С того берега (Либединская) - страница 126

Как бы смеялись они, когда-нибудь это прочитав: Герцен, высоко поднимая плечи, очень громко, Огарев — потише, закидывая голову, с наслаждением. Но они этого не прочли никогда. А в тот день снова и снова пытались объяснить молодому Кельсиеву, от обиды исподлобья глядевшему на них, то, чем они жили и дышали:

— Мы не организуем подпольные общества, поймите же, Василий Иванович. И безнравственно было бы с нашей стороны отсиживаться здесь в тепле и безопасности, остальных подбивая на риск. Мы совсем не крови хотим, без которой переворота не бывает, мы хотим, чтобы Россия поняла себя и осознала. Мы, если хотите, уж простите натянутость сравнения, голосовые связки ее совести и пробуждающегося разума. Ведь сейчас всех, кто может быть с нами, объединяет только презрение к сегодняшней власти. Прежде договориться надо, не спешите мину подкладывать, ведь никому еще неясно, что нам строить. Мы только мысль организуем, а людей подождите трогать, они сами соединятся во благовременье.

Это, впрочем, больше Герцен говорил, и Кельсиев заметил, что Огарев более помалкивает, хотя тоже настроен решительно против поездки.

— Дайте осмотреться и отдышаться русской мысли, дайте срок надавать пощечин подлецам и палачам, дайте, наконец, время разобраться в русской истории. Согласитесь, Василий Иванович, невозможно ничего в стране, которая лишена истории, — мягко сказал он.

Против этого Кельсиев не возражал.

Глава пятая

1

Огарев не поехал туда послезавтра, как обещал. С утра его остро пронзила мысль об ответственности, которую он взваливает на себя. Зная свое болезненное чувство долга, которое потом не позволит ему предать, обмануть или отстраниться, он отчаянно сопротивлялся вспыхнувшему в нем влечению. Это не было скоротечной любовью молодости, не было взрывом страсти. Странным обещанием душевного покоя повеяло на него тогда, и теперь именно это ощущение манило его более всего. Но и пугало необычностью своей, ясно представимой, четко очерченной картиной обязательств, которые он принимал на себя, уступая этому влечению. Он вспоминал в подробностях все, что было, перебирал мысли свои, слова, припоминал все бывшее и небывшее и к вечеру совсем изнемог от внутренней непрекращающейся борьбы. А он наступил, обещанный позавчера Мэри вечер, и уже сидели в кабинете Герцена гости, и уже шли жаркие споры о том, можно ли полагаться на раскольников, а он сидел, сидел, сидел.
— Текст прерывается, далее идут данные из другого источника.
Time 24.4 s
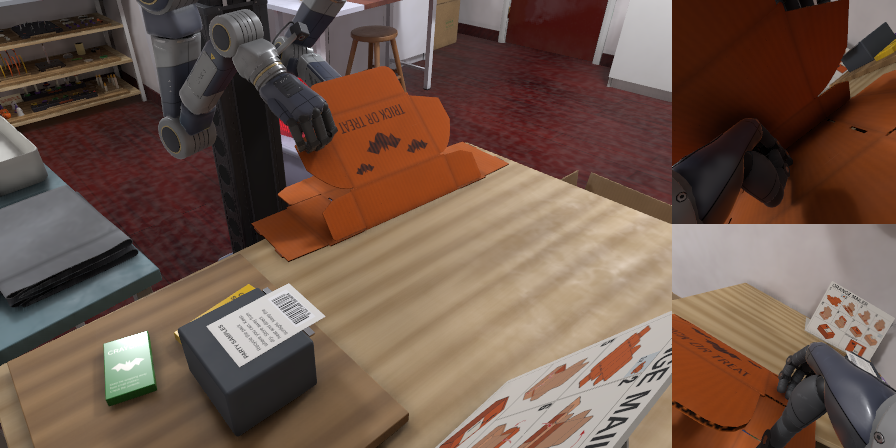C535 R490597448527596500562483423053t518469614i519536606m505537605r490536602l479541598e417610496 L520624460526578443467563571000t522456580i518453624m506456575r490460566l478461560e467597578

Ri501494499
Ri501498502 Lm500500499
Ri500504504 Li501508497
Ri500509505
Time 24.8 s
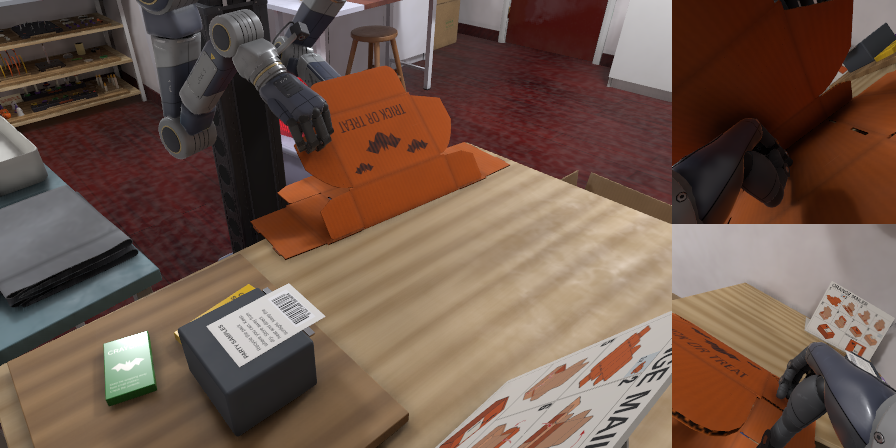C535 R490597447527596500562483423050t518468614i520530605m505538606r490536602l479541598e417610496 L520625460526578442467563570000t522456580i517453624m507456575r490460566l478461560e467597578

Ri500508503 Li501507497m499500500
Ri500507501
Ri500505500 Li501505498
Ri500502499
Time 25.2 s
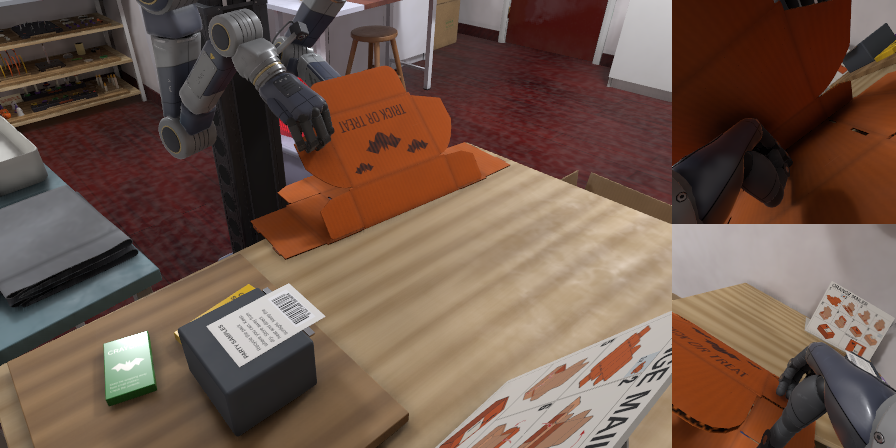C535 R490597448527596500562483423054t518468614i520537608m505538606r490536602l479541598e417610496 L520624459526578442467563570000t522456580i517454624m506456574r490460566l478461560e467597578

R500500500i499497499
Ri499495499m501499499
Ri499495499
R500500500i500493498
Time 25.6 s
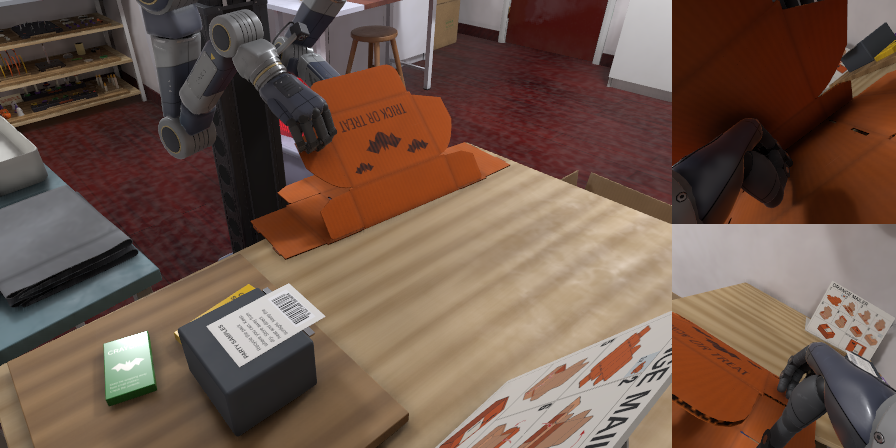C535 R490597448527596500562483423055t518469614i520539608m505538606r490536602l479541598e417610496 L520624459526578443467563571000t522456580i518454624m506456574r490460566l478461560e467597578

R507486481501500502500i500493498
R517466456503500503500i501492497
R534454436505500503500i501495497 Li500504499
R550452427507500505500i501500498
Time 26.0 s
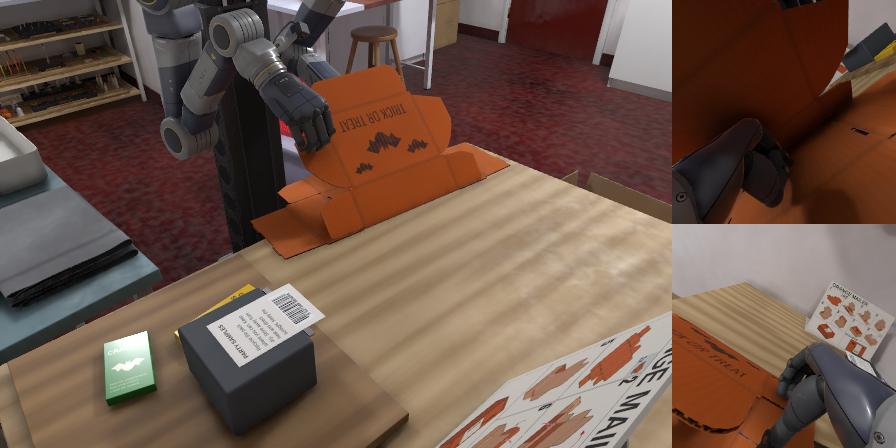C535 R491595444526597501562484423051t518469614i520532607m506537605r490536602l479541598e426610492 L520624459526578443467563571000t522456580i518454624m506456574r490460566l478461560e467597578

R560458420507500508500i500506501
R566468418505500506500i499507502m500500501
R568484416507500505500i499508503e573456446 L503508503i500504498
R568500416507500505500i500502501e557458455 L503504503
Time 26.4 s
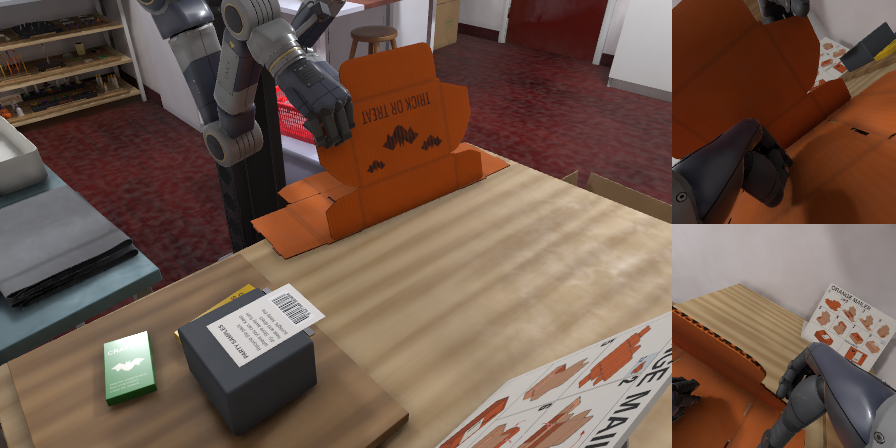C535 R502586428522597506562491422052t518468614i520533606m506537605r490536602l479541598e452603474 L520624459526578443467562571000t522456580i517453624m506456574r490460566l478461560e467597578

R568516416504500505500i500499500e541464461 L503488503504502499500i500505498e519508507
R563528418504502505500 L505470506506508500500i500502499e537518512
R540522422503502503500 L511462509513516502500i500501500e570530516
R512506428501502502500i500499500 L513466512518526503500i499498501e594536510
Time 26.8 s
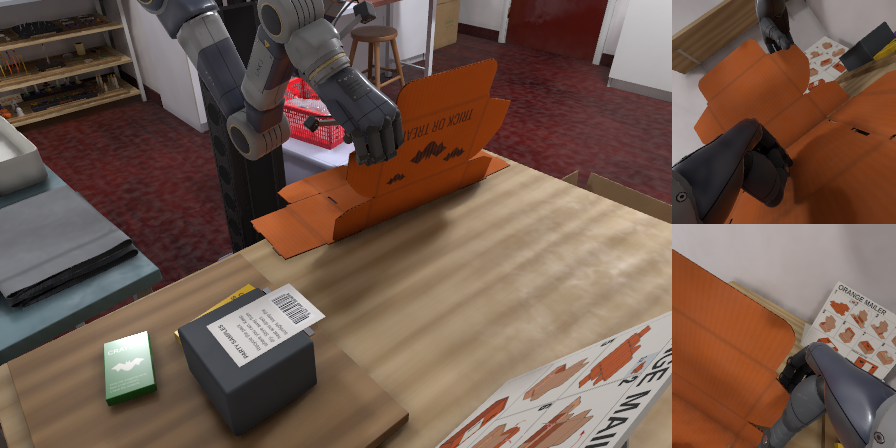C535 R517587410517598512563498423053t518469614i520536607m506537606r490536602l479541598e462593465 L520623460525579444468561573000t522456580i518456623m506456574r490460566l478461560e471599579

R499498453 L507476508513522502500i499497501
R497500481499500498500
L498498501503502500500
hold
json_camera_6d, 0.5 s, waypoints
Может быть, в тот вечер и зародился у кого-то из споривших тот хрестоматийный образ Огарева, что пошел потом кочевать сперва по воспоминаниям, потом по толстым монографиям о высокой и трудной жизни двух неразлучимых изгнанников. Образ Огарева-молчальника, Огарева, прочно ушедшего в себя, Огарева, будто конфузившегося среди людей и отстраненного слушателя любых дискуссий и бесед.